[PATCH 8/8] writeback: throttle buffered writeback

From: Jens Axboe
Date: Wed Mar 23 2016 - 11:26:35 EST


Test patch that throttles buffered writeback to make it a lot
more smooth, and has way less impact on other system activity.
Background writeback should be, by definition, background
activity. The fact that we flush huge bundles of it at the time
means that it potentially has heavy impacts on foreground workloads,
which isn't ideal. We can't easily limit the sizes of writes that
we do, since that would impact file system layout in the presence
of delayed allocation. So just throttle back buffered writeback,
unless someone is waiting for it.

Would likely need a dynamic adaption to the current device, this
one has only been tested on NVMe. But it brings down background
activity impact from 1-2s to tens of milliseconds instead.

This is just a test patch, and as such, it registers a queue sysfs
entry to both monitor the current state:

$ cat /sys/block/nvme0n1/queue/wb_stats
limit=4, batch=2, inflight=0, wait=0, timer=0

'limit' denotes how many requests we will allow inflight for buffered
writeback, this settings can be tweaked through writing to the
'wb_depth' file. Writing '0' turns this off completely. 'inflight' shows
how many requests are currently inflight for buffered writeback, 'wait'
shows if anyone is currently waiting for access, and 'timer' shows
if we have processes being deferred in write back cache timeout.

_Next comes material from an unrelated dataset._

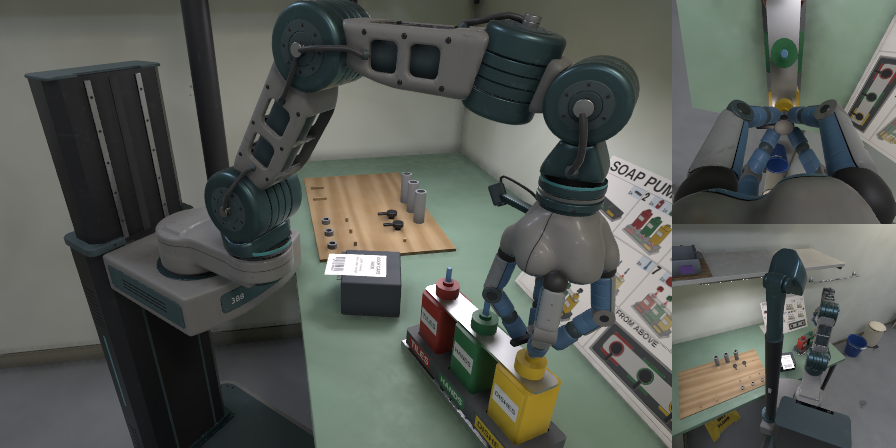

Background buffered writeback will be throttled at depth 'wb_depth',
and even lower (QD=1) if the device recently completed "competing" IO.
If we are doing reclaim or otherwise sync buffered writeback, the limit
is increased 4x to achieve full device bandwidth.

Finally, if the device has write back caching, 'wb_cache_delay' delays
by this amount of usecs when a write completes before allowing more.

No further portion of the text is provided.